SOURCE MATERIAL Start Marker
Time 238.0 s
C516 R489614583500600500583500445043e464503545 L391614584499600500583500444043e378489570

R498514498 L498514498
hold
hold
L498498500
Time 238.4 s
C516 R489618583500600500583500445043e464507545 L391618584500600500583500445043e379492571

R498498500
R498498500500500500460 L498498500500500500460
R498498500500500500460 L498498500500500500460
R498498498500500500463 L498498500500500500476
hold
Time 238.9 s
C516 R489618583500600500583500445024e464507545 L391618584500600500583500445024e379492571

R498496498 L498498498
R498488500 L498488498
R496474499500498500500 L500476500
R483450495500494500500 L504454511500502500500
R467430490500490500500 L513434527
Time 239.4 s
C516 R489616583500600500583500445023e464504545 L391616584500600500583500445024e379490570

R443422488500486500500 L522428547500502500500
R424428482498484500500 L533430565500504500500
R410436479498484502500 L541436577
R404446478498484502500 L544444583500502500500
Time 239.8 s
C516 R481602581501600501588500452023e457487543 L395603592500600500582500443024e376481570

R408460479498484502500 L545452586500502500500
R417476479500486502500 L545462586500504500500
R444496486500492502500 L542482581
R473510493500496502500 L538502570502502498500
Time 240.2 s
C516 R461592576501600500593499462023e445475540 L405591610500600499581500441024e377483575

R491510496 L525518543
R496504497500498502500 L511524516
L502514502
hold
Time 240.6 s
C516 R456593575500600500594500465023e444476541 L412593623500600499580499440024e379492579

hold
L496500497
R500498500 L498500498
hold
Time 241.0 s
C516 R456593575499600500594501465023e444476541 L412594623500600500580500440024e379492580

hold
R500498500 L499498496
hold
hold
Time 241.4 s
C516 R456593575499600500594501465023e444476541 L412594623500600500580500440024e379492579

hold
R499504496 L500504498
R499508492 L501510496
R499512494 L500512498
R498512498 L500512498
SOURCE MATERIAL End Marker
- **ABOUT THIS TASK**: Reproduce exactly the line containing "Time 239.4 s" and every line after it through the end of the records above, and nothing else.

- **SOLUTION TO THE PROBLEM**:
Time 239.4 s
C516 R489616583500600500583500445023e464504545 L391616584500600500583500445024e379490570

R443422488500486500500 L522428547500502500500
R424428482498484500500 L533430565500504500500
R410436479498484502500 L541436577
R404446478498484502500 L544444583500502500500
Time 239.8 s
C516 R481602581501600501588500452023e457487543 L395603592500600500582500443024e376481570

R408460479498484502500 L545452586500502500500
R417476479500486502500 L545462586500504500500
R444496486500492502500 L542482581
R473510493500496502500 L538502570502502498500
Time 240.2 s
C516 R461592576501600500593499462023e445475540 L405591610500600499581500441024e377483575

R491510496 L525518543
R496504497500498502500 L511524516
L502514502
hold
Time 240.6 s
C516 R456593575500600500594500465023e444476541 L412593623500600499580499440024e379492579

hold
L496500497
R500498500 L498500498
hold
Time 241.0 s
C516 R456593575499600500594501465023e444476541 L412594623500600500580500440024e379492580

hold
R500498500 L499498496
hold
hold
Time 241.4 s
C516 R456593575499600500594501465023e444476541 L412594623500600500580500440024e379492579

hold
R499504496 L500504498
R499508492 L501510496
R499512494 L500512498
R498512498 L500512498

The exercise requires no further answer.